Tudo isso, ela disse a ele.
Depois de ouvi-la, ele estreitou os olhos e a encarou como se ela fosse uma idiota. "O que você é, uma criança de três anos? Por que você tropeçaria em uma peça de roupa?"
Em resposta, ela gaguejou: "Eu... eu estava com medo."
"Medo de quê?" ele pressionou.
Depois de hesitar por um momento, ela respondeu com sinceridade: "Tenho medo de te acordar..."

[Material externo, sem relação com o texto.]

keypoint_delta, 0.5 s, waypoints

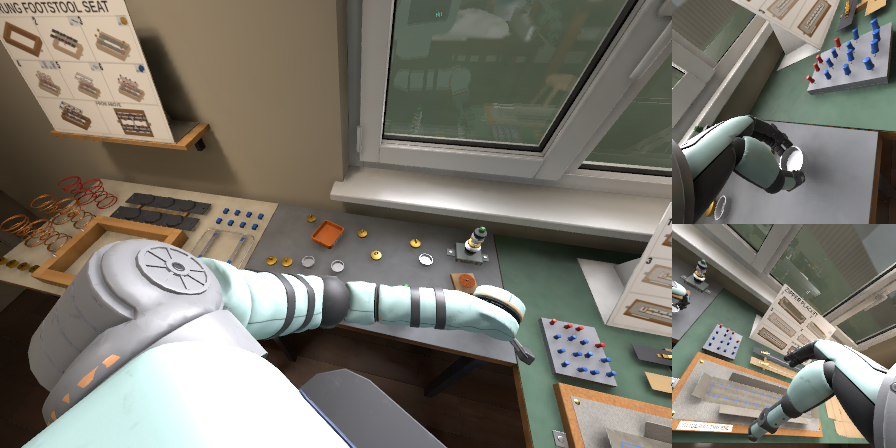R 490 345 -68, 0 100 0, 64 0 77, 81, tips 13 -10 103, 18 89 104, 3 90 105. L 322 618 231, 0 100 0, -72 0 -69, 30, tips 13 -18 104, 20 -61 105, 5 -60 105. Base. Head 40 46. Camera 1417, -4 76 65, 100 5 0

Enquanto ele zombava, o sorriso em seu rosto desapareceu. E então, ele perguntou friamente: "Você já falou uma única palavra de verdade?"
"Eu estou dizendo a verdade!"
Ela protestou.
Afinal, a reação dele ao acordar não provava que ela tinha razão em estar com medo?
Mas ele apenas respondeu: "Esgueirando-se para dentro do meu quarto para pegar suas roupas? Tropeçando nas minhas roupas e caindo em cima de mim - em cima da minha masculinidade, nada menos? Você poderia ser mais óbvia, Abigail?"
Nesse ponto, ele beliscou o queixo dela e soltou um sorriso cruel, dizendo: "Já que você gosta tanto de se fazer de difícil, deixe-me facilitar as coisas para você!"
Assim que ela percebeu o que ele estava dizendo, ela gritou: "Não... mmm!"
Antes que ela pudesse terminar suas palavras...
Ele pegou seus lábios.
Ao contrário de seu comportamento frio e retraído, seu beijo era implacável e invasivo.
O sabor almiscarado inundou seus sentidos, quase a sufocando.
Esta versão dele era assustadora.
Desesperadamente, ela tentou resistir a ele. Quando ela finalmente teve a chance de respirar, ela disparou: "Assinamos um acordo de divórcio, Nathan!"